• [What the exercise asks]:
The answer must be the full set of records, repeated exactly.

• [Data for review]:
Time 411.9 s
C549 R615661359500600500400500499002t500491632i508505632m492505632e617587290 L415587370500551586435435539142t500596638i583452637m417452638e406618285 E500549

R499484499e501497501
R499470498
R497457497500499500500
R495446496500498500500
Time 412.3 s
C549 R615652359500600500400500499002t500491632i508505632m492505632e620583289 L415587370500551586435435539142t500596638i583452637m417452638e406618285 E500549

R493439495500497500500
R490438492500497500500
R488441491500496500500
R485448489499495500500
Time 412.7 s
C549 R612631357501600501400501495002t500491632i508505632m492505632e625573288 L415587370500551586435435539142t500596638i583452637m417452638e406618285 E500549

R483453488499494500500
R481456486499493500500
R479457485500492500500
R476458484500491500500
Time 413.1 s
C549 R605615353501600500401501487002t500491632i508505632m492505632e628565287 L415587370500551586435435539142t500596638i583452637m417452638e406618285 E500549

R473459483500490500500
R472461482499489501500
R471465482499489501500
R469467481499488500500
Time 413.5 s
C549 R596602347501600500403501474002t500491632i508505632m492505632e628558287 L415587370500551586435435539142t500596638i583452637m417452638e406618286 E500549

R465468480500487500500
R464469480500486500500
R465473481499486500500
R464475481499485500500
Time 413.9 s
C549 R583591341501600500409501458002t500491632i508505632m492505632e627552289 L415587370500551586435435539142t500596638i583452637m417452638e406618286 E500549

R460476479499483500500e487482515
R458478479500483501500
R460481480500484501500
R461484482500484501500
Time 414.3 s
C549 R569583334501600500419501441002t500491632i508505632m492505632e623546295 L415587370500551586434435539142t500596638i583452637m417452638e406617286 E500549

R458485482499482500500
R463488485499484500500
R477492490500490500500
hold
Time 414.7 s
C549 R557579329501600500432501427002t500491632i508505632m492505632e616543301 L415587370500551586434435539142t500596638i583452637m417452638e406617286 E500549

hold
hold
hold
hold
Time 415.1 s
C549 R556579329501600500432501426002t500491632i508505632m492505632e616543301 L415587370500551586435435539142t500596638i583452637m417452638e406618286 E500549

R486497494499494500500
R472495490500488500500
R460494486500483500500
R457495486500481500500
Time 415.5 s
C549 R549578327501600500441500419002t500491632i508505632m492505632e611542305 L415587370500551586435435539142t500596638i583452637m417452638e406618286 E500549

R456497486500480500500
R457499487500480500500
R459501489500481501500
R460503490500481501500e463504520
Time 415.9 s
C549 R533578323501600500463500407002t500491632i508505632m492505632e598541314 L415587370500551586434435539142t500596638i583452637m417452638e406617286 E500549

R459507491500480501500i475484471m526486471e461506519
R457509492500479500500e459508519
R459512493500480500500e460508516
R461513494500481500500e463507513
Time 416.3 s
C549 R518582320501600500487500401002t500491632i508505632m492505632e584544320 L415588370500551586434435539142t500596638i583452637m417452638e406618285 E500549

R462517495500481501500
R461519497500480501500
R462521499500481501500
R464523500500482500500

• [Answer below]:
Time 411.9 s
C549 R615661359500600500400500499002t500491632i508505632m492505632e617587290 L415587370500551586435435539142t500596638i583452637m417452638e406618285 E500549

R499484499e501497501
R499470498
R497457497500499500500
R495446496500498500500
Time 412.3 s
C549 R615652359500600500400500499002t500491632i508505632m492505632e620583289 L415587370500551586435435539142t500596638i583452637m417452638e406618285 E500549

R493439495500497500500
R490438492500497500500
R488441491500496500500
R485448489499495500500
Time 412.7 s
C549 R612631357501600501400501495002t500491632i508505632m492505632e625573288 L415587370500551586435435539142t500596638i583452637m417452638e406618285 E500549

R483453488499494500500
R481456486499493500500
R479457485500492500500
R476458484500491500500
Time 413.1 s
C549 R605615353501600500401501487002t500491632i508505632m492505632e628565287 L415587370500551586435435539142t500596638i583452637m417452638e406618285 E500549

R473459483500490500500
R472461482499489501500
R471465482499489501500
R469467481499488500500
Time 413.5 s
C549 R596602347501600500403501474002t500491632i508505632m492505632e628558287 L415587370500551586435435539142t500596638i583452637m417452638e406618286 E500549

R465468480500487500500
R464469480500486500500
R465473481499486500500
R464475481499485500500
Time 413.9 s
C549 R583591341501600500409501458002t500491632i508505632m492505632e627552289 L415587370500551586435435539142t500596638i583452637m417452638e406618286 E500549

R460476479499483500500e487482515
R458478479500483501500
R460481480500484501500
R461484482500484501500
Time 414.3 s
C549 R569583334501600500419501441002t500491632i508505632m492505632e623546295 L415587370500551586434435539142t500596638i583452637m417452638e406617286 E500549

R458485482499482500500
R463488485499484500500
R477492490500490500500
hold
Time 414.7 s
C549 R557579329501600500432501427002t500491632i508505632m492505632e616543301 L415587370500551586434435539142t500596638i583452637m417452638e406617286 E500549

hold
hold
hold
hold
Time 415.1 s
C549 R556579329501600500432501426002t500491632i508505632m492505632e616543301 L415587370500551586435435539142t500596638i583452637m417452638e406618286 E500549

R486497494499494500500
R472495490500488500500
R460494486500483500500
R457495486500481500500
Time 415.5 s
C549 R549578327501600500441500419002t500491632i508505632m492505632e611542305 L415587370500551586435435539142t500596638i583452637m417452638e406618286 E500549

R456497486500480500500
R457499487500480500500
R459501489500481501500
R460503490500481501500e463504520
Time 415.9 s
C549 R533578323501600500463500407002t500491632i508505632m492505632e598541314 L415587370500551586434435539142t500596638i583452637m417452638e406617286 E500549

R459507491500480501500i475484471m526486471e461506519
R457509492500479500500e459508519
R459512493500480500500e460508516
R461513494500481500500e463507513
Time 416.3 s
C549 R518582320501600500487500401002t500491632i508505632m492505632e584544320 L415588370500551586434435539142t500596638i583452637m417452638e406618285 E500549

R462517495500481501500
R461519497500480501500
R462521499500481501500
R464523500500482500500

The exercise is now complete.